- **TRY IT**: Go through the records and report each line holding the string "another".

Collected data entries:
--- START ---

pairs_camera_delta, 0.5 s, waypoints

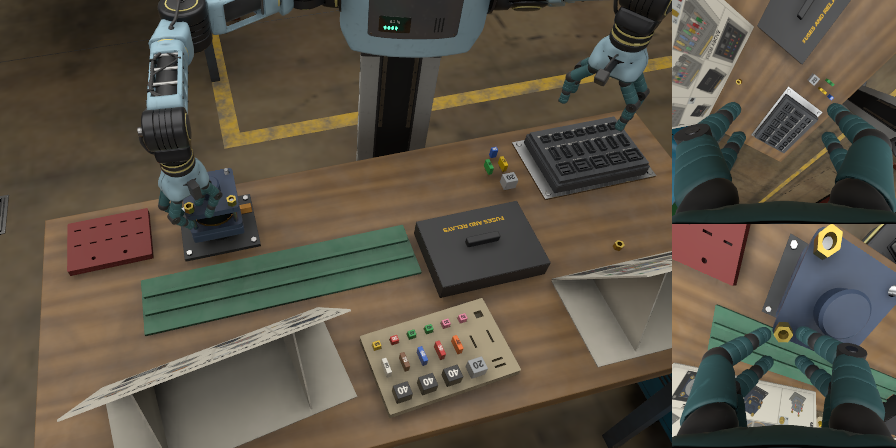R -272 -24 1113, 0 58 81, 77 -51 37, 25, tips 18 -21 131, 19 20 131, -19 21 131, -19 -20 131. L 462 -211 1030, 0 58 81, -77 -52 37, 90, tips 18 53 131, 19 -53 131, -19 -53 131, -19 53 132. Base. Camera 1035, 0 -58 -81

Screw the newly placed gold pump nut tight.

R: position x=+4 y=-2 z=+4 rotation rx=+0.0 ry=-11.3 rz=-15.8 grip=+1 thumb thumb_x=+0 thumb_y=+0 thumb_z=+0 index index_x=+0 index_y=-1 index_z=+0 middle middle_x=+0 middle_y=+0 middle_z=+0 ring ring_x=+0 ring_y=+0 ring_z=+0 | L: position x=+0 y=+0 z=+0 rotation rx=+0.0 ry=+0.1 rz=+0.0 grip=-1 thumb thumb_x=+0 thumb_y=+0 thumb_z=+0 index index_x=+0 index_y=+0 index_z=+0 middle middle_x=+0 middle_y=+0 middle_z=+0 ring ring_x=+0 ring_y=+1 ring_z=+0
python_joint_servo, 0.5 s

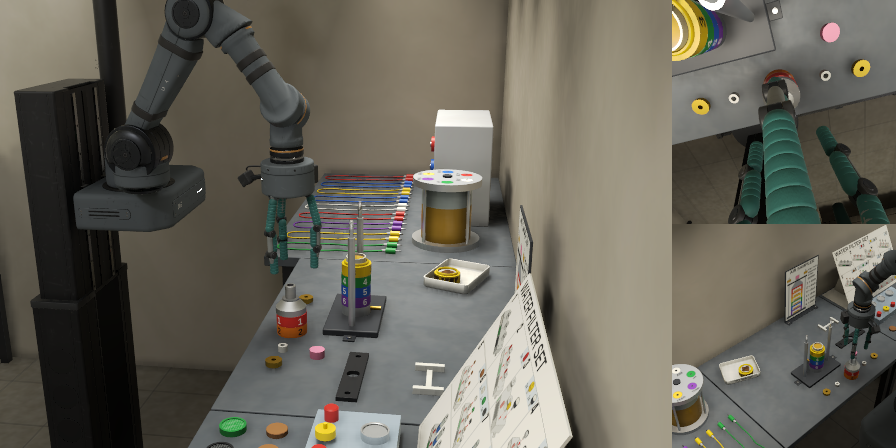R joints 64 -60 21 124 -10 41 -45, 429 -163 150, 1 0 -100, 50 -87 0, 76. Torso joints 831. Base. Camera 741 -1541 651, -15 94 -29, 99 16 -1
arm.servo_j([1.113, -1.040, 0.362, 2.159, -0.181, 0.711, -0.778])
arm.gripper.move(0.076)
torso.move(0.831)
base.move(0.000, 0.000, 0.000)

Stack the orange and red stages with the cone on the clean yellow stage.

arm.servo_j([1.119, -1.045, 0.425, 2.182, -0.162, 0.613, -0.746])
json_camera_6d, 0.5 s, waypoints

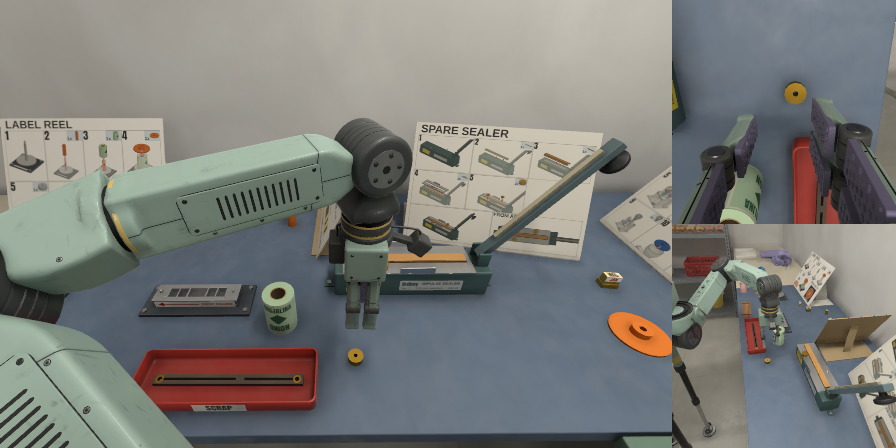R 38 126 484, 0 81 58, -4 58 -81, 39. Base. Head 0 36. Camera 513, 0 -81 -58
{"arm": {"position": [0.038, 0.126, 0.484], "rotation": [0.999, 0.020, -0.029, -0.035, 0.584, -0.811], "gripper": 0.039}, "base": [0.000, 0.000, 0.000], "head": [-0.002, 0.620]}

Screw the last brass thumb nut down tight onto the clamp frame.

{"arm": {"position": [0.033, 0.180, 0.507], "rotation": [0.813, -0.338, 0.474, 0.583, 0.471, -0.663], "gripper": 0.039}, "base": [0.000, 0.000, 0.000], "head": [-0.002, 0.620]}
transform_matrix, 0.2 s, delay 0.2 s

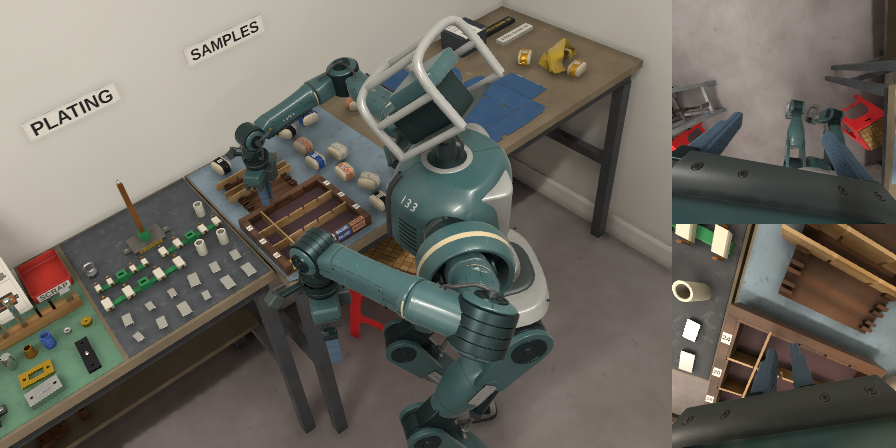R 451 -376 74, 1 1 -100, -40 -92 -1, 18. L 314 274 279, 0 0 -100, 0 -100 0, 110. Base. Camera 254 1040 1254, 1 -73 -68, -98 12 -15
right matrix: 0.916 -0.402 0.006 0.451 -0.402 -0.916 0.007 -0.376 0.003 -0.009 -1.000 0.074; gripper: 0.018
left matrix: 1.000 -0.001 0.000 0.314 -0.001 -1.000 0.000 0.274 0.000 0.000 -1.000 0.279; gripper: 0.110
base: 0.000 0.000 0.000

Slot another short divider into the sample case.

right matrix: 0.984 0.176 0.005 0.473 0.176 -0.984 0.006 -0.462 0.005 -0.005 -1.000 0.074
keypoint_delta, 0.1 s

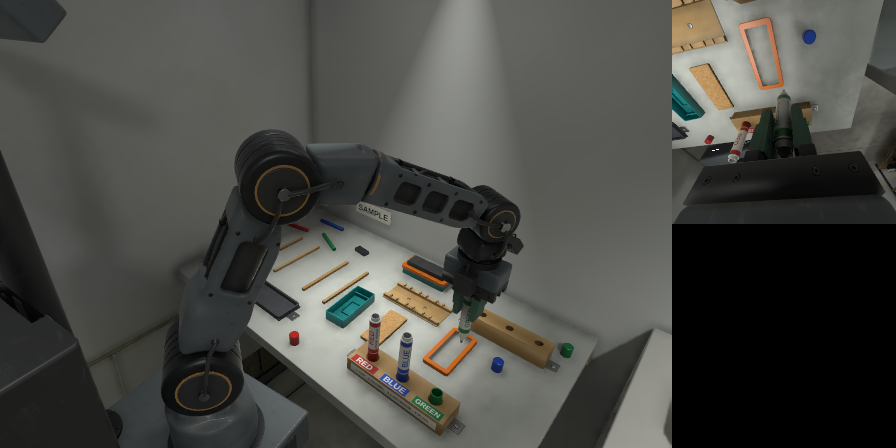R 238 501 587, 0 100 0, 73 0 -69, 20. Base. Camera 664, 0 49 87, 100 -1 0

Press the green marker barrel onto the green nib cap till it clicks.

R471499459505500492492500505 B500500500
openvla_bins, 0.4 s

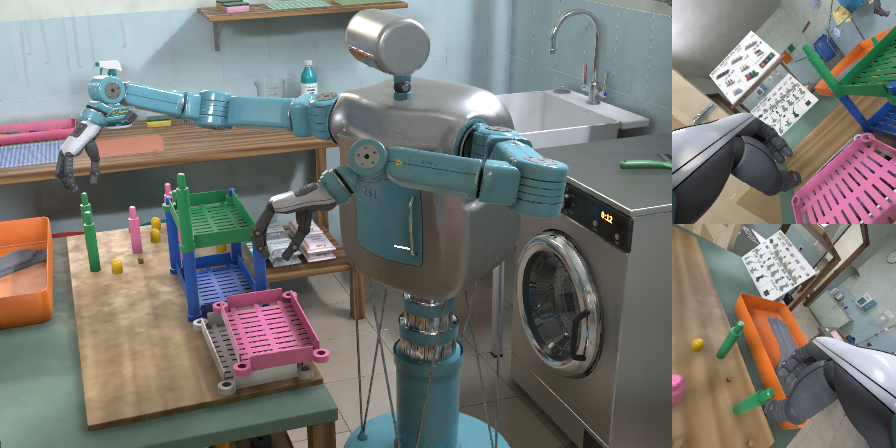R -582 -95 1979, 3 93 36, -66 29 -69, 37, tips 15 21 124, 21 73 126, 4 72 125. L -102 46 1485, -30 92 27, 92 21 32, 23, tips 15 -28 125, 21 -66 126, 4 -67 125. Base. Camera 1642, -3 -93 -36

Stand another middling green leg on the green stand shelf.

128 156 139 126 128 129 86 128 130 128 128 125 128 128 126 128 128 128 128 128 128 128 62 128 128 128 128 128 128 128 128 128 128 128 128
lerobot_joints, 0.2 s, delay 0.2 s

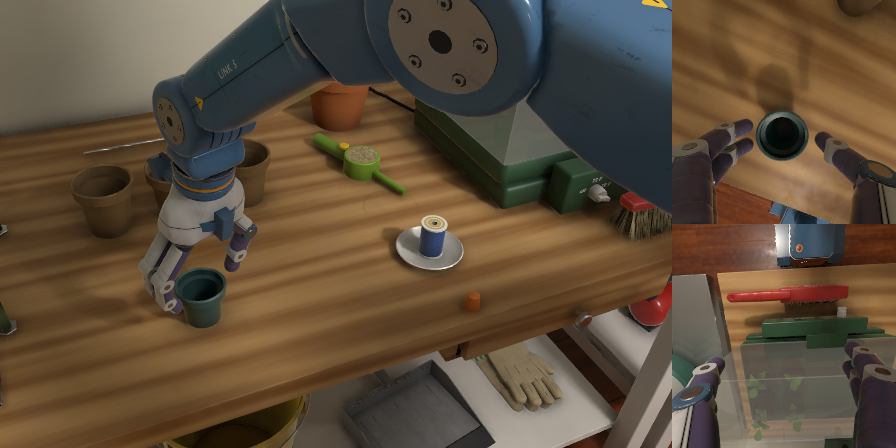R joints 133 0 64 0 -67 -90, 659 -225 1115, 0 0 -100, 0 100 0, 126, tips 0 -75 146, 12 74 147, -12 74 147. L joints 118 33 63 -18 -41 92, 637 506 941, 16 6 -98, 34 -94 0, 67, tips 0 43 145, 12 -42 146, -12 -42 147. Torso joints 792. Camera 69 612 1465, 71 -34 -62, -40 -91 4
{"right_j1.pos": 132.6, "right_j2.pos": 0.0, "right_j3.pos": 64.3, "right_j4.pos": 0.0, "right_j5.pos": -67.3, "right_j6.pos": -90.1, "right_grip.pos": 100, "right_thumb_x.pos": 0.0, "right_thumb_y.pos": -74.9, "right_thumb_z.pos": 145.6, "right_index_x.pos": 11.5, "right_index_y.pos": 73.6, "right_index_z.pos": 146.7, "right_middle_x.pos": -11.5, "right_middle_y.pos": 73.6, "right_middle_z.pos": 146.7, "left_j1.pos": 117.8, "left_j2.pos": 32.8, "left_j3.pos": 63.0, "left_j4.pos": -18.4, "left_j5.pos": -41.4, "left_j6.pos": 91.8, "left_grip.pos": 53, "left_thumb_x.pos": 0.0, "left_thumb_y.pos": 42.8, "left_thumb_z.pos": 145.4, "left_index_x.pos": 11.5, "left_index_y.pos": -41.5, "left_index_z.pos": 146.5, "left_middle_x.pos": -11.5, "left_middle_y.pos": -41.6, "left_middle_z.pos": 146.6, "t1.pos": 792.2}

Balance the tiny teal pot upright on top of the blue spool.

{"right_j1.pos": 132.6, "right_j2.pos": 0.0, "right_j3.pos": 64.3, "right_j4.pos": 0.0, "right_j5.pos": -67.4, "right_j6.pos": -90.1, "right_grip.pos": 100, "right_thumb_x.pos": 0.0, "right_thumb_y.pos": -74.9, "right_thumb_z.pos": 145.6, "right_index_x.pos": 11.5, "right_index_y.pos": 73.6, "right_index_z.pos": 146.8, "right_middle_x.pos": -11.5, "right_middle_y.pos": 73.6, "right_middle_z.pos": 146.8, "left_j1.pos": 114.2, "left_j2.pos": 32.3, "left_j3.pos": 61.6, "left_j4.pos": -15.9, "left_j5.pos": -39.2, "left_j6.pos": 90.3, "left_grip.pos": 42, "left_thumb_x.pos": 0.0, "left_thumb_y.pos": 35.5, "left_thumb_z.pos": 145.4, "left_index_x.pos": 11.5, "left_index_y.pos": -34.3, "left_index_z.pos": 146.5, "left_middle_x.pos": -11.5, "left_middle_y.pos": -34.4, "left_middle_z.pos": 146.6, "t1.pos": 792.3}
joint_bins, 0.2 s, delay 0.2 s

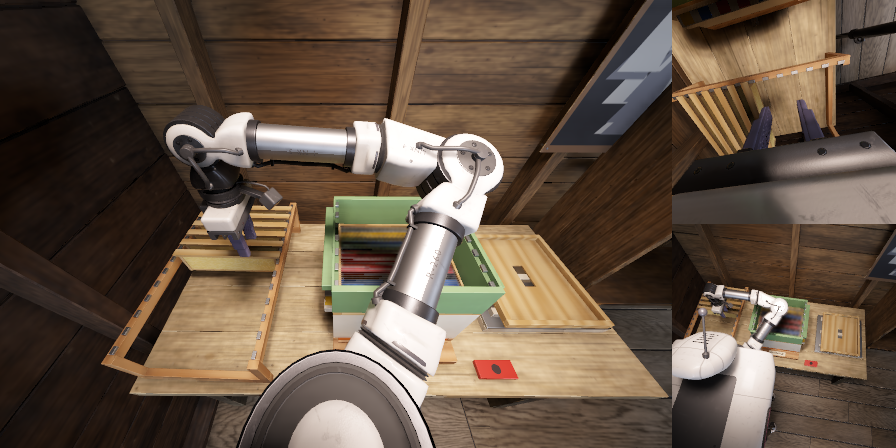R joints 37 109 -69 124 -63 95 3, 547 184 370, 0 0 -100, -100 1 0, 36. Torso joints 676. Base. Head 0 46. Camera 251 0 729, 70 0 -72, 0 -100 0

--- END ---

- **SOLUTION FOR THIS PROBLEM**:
Slot another short divider into the sample case.
Stand another middling green leg on the green stand shelf.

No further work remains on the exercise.